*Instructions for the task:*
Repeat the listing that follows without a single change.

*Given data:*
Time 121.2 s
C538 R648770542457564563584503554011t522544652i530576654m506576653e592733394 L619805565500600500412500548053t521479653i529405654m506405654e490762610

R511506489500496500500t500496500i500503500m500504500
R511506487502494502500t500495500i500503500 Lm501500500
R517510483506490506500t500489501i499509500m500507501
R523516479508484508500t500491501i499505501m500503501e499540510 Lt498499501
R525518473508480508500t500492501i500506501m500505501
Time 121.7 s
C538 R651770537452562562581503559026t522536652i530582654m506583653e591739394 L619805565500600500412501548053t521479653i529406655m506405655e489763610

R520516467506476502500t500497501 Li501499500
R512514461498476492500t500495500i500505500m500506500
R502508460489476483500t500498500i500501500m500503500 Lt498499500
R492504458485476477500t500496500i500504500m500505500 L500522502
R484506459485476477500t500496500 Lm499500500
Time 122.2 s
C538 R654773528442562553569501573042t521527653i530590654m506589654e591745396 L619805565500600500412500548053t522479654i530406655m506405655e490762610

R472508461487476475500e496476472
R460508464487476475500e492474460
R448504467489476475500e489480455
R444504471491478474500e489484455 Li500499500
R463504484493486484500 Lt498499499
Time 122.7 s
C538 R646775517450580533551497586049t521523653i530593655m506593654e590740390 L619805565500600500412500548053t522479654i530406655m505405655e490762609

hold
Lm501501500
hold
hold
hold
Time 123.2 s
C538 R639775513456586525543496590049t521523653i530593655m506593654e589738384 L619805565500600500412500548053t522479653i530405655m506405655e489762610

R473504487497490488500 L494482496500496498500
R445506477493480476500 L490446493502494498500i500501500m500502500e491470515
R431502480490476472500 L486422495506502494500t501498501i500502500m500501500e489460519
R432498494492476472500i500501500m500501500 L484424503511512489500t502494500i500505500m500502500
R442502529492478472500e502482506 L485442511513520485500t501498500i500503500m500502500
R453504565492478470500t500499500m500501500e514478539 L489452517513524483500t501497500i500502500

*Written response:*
Time 121.2 s
C538 R648770542457564563584503554011t522544652i530576654m506576653e592733394 L619805565500600500412500548053t521479653i529405654m506405654e490762610

R511506489500496500500t500496500i500503500m500504500
R511506487502494502500t500495500i500503500 Lm501500500
R517510483506490506500t500489501i499509500m500507501
R523516479508484508500t500491501i499505501m500503501e499540510 Lt498499501
R525518473508480508500t500492501i500506501m500505501
Time 121.7 s
C538 R651770537452562562581503559026t522536652i530582654m506583653e591739394 L619805565500600500412501548053t521479653i529406655m506405655e489763610

R520516467506476502500t500497501 Li501499500
R512514461498476492500t500495500i500505500m500506500
R502508460489476483500t500498500i500501500m500503500 Lt498499500
R492504458485476477500t500496500i500504500m500505500 L500522502
R484506459485476477500t500496500 Lm499500500
Time 122.2 s
C538 R654773528442562553569501573042t521527653i530590654m506589654e591745396 L619805565500600500412500548053t522479654i530406655m506405655e490762610

R472508461487476475500e496476472
R460508464487476475500e492474460
R448504467489476475500e489480455
R444504471491478474500e489484455 Li500499500
R463504484493486484500 Lt498499499
Time 122.7 s
C538 R646775517450580533551497586049t521523653i530593655m506593654e590740390 L619805565500600500412500548053t522479654i530406655m505405655e490762609

hold
Lm501501500
hold
hold
hold
Time 123.2 s
C538 R639775513456586525543496590049t521523653i530593655m506593654e589738384 L619805565500600500412500548053t522479653i530405655m506405655e489762610

R473504487497490488500 L494482496500496498500
R445506477493480476500 L490446493502494498500i500501500m500502500e491470515
R431502480490476472500 L486422495506502494500t501498501i500502500m500501500e489460519
R432498494492476472500i500501500m500501500 L484424503511512489500t502494500i500505500m500502500
R442502529492478472500e502482506 L485442511513520485500t501498500i500503500m500502500
R453504565492478470500t500499500m500501500e514478539 L489452517513524483500t501497500i500502500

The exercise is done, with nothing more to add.